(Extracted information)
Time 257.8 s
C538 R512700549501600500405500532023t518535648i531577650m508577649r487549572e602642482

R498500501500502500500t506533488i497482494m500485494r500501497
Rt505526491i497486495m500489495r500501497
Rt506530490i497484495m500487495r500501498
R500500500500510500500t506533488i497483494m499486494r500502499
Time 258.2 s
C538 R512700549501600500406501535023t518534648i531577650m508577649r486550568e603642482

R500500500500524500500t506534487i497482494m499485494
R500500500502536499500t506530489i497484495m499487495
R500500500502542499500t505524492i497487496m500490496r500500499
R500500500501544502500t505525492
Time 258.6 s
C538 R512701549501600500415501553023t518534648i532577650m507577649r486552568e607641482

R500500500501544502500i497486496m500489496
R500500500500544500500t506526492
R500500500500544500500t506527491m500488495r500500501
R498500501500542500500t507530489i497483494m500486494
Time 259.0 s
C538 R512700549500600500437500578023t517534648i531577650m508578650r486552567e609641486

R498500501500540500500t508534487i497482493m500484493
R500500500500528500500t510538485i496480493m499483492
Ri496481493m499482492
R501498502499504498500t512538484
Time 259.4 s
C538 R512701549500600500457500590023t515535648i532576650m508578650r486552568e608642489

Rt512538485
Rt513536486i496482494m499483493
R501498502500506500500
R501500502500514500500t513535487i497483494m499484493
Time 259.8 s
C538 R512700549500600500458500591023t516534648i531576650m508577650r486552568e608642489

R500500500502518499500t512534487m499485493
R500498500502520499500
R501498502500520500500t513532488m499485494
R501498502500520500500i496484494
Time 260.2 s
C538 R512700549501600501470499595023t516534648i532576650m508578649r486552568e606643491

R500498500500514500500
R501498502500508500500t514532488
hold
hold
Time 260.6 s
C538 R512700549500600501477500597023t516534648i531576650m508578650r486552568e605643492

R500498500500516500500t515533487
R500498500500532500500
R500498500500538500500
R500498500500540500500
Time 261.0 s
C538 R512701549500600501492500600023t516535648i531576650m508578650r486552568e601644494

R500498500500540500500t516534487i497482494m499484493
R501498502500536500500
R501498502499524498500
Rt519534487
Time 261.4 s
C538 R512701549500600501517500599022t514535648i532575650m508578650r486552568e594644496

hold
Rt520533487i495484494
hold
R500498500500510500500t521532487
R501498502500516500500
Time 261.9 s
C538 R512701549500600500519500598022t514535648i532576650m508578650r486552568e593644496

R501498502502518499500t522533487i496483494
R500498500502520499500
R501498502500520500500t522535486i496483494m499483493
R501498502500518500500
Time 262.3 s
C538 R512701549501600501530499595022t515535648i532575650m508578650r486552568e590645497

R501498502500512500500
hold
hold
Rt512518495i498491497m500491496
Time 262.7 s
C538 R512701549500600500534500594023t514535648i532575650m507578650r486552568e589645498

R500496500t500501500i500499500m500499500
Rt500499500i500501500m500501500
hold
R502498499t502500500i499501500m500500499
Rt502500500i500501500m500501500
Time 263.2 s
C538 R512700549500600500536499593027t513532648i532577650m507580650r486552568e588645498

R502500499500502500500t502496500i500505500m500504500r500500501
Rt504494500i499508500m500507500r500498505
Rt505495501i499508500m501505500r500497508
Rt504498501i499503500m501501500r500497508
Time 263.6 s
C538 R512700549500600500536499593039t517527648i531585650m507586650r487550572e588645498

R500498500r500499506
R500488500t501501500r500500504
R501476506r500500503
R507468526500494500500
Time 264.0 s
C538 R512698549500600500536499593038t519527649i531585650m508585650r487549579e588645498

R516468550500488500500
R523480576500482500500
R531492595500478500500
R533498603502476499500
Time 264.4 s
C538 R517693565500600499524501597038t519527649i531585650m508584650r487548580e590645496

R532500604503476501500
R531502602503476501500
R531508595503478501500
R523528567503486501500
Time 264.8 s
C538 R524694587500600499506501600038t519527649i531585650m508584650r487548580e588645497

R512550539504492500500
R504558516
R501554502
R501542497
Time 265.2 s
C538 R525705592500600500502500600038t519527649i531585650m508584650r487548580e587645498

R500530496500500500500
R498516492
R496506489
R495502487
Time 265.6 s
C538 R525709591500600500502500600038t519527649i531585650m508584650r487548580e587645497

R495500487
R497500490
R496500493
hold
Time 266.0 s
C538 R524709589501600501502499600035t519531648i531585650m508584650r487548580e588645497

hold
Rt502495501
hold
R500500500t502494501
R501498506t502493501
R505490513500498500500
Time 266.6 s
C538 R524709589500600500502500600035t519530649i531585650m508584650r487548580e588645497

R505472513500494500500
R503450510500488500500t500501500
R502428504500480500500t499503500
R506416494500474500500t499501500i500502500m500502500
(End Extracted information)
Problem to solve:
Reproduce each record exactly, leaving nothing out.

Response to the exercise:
Time 257.8 s
C538 R512700549501600500405500532023t518535648i531577650m508577649r487549572e602642482

R498500501500502500500t506533488i497482494m500485494r500501497
Rt505526491i497486495m500489495r500501497
Rt506530490i497484495m500487495r500501498
R500500500500510500500t506533488i497483494m499486494r500502499
Time 258.2 s
C538 R512700549501600500406501535023t518534648i531577650m508577649r486550568e603642482

R500500500500524500500t506534487i497482494m499485494
R500500500502536499500t506530489i497484495m499487495
R500500500502542499500t505524492i497487496m500490496r500500499
R500500500501544502500t505525492
Time 258.6 s
C538 R512701549501600500415501553023t518534648i532577650m507577649r486552568e607641482

R500500500501544502500i497486496m500489496
R500500500500544500500t506526492
R500500500500544500500t506527491m500488495r500500501
R498500501500542500500t507530489i497483494m500486494
Time 259.0 s
C538 R512700549500600500437500578023t517534648i531577650m508578650r486552567e609641486

R498500501500540500500t508534487i497482493m500484493
R500500500500528500500t510538485i496480493m499483492
Ri496481493m499482492
R501498502499504498500t512538484
Time 259.4 s
C538 R512701549500600500457500590023t515535648i532576650m508578650r486552568e608642489

Rt512538485
Rt513536486i496482494m499483493
R501498502500506500500
R501500502500514500500t513535487i497483494m499484493
Time 259.8 s
C538 R512700549500600500458500591023t516534648i531576650m508577650r486552568e608642489

R500500500502518499500t512534487m499485493
R500498500502520499500
R501498502500520500500t513532488m499485494
R501498502500520500500i496484494
Time 260.2 s
C538 R512700549501600501470499595023t516534648i532576650m508578649r486552568e606643491

R500498500500514500500
R501498502500508500500t514532488
hold
hold
Time 260.6 s
C538 R512700549500600501477500597023t516534648i531576650m508578650r486552568e605643492

R500498500500516500500t515533487
R500498500500532500500
R500498500500538500500
R500498500500540500500
Time 261.0 s
C538 R512701549500600501492500600023t516535648i531576650m508578650r486552568e601644494

R500498500500540500500t516534487i497482494m499484493
R501498502500536500500
R501498502499524498500
Rt519534487
Time 261.4 s
C538 R512701549500600501517500599022t514535648i532575650m508578650r486552568e594644496

hold
Rt520533487i495484494
hold
R500498500500510500500t521532487
R501498502500516500500
Time 261.9 s
C538 R512701549500600500519500598022t514535648i532576650m508578650r486552568e593644496

R501498502502518499500t522533487i496483494
R500498500502520499500
R501498502500520500500t522535486i496483494m499483493
R501498502500518500500
Time 262.3 s
C538 R512701549501600501530499595022t515535648i532575650m508578650r486552568e590645497

R501498502500512500500
hold
hold
Rt512518495i498491497m500491496
Time 262.7 s
C538 R512701549500600500534500594023t514535648i532575650m507578650r486552568e589645498

R500496500t500501500i500499500m500499500
Rt500499500i500501500m500501500
hold
R502498499t502500500i499501500m500500499
Rt502500500i500501500m500501500
Time 263.2 s
C538 R512700549500600500536499593027t513532648i532577650m507580650r486552568e588645498

R502500499500502500500t502496500i500505500m500504500r500500501
Rt504494500i499508500m500507500r500498505
Rt505495501i499508500m501505500r500497508
Rt504498501i499503500m501501500r500497508
Time 263.6 s
C538 R512700549500600500536499593039t517527648i531585650m507586650r487550572e588645498

R500498500r500499506
R500488500t501501500r500500504
R501476506r500500503
R507468526500494500500
Time 264.0 s
C538 R512698549500600500536499593038t519527649i531585650m508585650r487549579e588645498

R516468550500488500500
R523480576500482500500
R531492595500478500500
R533498603502476499500
Time 264.4 s
C538 R517693565500600499524501597038t519527649i531585650m508584650r487548580e590645496

R532500604503476501500
R531502602503476501500
R531508595503478501500
R523528567503486501500
Time 264.8 s
C538 R524694587500600499506501600038t519527649i531585650m508584650r487548580e588645497

R512550539504492500500
R504558516
R501554502
R501542497
Time 265.2 s
C538 R525705592500600500502500600038t519527649i531585650m508584650r487548580e587645498

R500530496500500500500
R498516492
R496506489
R495502487
Time 265.6 s
C538 R525709591500600500502500600038t519527649i531585650m508584650r487548580e587645497

R495500487
R497500490
R496500493
hold
Time 266.0 s
C538 R524709589501600501502499600035t519531648i531585650m508584650r487548580e588645497

hold
Rt502495501
hold
R500500500t502494501
R501498506t502493501
R505490513500498500500
Time 266.6 s
C538 R524709589500600500502500600035t519530649i531585650m508584650r487548580e588645497

R505472513500494500500
R503450510500488500500t500501500
R502428504500480500500t499503500
R506416494500474500500t499501500i500502500m500502500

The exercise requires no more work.